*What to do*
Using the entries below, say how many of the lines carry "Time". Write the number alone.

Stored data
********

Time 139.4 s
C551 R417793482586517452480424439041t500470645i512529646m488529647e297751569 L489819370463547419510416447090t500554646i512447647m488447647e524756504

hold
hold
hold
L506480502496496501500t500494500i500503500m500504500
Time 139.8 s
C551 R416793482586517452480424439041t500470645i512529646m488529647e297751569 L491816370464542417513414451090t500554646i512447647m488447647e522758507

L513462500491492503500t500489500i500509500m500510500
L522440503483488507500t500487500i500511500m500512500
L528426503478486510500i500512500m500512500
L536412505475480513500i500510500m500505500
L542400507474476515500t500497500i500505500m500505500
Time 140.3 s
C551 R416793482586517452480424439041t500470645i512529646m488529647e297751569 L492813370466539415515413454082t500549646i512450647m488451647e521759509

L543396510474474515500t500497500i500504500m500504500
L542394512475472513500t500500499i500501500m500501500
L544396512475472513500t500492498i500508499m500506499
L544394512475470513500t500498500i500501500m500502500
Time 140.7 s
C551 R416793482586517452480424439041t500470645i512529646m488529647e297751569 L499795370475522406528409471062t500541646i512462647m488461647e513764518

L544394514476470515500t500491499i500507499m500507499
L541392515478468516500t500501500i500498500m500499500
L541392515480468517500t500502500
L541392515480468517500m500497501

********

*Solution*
4